GPS is good, but it can cause signal loss and dead batteries. We encourage you to learn orienteering, that is, how to use traditional maps and compasses. Oh, and don’t forget to carry them with you on your hike.

National topographic maps of any part of the country are available online. US Geological Survey As well as local jewelry that can guide you to someone who can instruct you or teach you about the art of orienteering.

The camper stands around the campfire.
Author Joe, preparing for the night on the trail with friends around the campfire.
(Photo provider: Joe Cuhaj)

6. Make informed decisions about trekking

As you can see, planning is everything for a successful backpacking trip. But it’s not just the gear you have.

Of course, you want to make your backpacking trip memorable and experience everything nature has to offer, but you need to know your limits.

A good trail guide and map will tell you how difficult the trail is. However, it is all subjective and usually based on the author’s experience and condition and may not be the same as you.

With excellent trail guide as in All Trails or AppYou can see the map and the accompanying increase in altitude to see what you are climbing on your chosen hike.

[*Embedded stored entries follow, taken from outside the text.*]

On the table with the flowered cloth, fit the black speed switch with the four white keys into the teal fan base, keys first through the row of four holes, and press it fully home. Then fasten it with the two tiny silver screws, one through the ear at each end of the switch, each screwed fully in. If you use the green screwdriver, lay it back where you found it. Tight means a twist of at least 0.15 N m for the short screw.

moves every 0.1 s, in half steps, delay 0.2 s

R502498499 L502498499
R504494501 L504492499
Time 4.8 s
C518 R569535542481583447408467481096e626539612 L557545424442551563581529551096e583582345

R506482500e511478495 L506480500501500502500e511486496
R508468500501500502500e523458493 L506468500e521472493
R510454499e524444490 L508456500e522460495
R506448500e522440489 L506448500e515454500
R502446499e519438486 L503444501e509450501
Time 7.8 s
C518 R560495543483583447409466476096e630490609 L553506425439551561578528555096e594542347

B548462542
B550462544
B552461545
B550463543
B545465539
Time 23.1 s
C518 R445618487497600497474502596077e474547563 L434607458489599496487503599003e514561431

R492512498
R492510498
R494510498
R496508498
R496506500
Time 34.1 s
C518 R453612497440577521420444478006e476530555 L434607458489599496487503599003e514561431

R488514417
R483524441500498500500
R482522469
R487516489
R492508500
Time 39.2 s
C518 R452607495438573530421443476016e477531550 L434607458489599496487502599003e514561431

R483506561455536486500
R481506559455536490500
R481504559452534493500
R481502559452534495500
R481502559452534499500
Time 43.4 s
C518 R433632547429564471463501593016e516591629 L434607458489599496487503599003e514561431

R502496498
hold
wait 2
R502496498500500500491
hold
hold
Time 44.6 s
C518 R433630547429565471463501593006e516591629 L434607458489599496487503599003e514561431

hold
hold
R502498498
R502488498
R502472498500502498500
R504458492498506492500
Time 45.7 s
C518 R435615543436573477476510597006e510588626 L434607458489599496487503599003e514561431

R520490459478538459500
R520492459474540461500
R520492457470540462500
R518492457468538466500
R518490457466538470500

Also consider the length of the hike. Sure, the average person can walk 2 or 2.5 miles per hour on level ground, but can also climb ridges and mountains, and run streams. Unless at best, speed will be significantly reduced and night hiking distances can be shorter. In order.

Find a water source along the trail before you go out. Are there many streams and springs that can filter the water? It helps lighten the load, but nevertheless always carry a lot with you. I don’t know when the water source will dry.

7. Make the weather smarter

Please check the weather before you go out.If Violent storm It’s predicted, so don’t miss your chance.

Hikers walk through the woods across a wooden bridge.
“Before an overnight backpacking trip, do a day hike in your gear and give it a try.”
(Photo provider: Joe Cuhaj)

8. Last tip before entering the trail

Do not hike alone. I have a lot of backpacking friends who go alone, but that’s not a good idea. Emergency situations occur on the trails, and having someone with you can be the difference between life and death.

Pack it according to the first aid kit and know how to use it.

Tell others about your plans wherever you go — when you’re at the trailhead, the route you follow the trail, where you spend the night, and they tell you to go home. Expected time.

Consider doing a gear shakedown hike before going all night. Pack everything you plan to carry around and hike your local or state parks for a day. Walk the distance. Is the pack comfortable or too heavy? Take the gear out and give it a try to make sure it works and isn’t too difficult to operate on the trail.

Now you’re ready to lace your boots, strap your pack, grab your hiking pole and go on your first backpacking trip. Happy trail!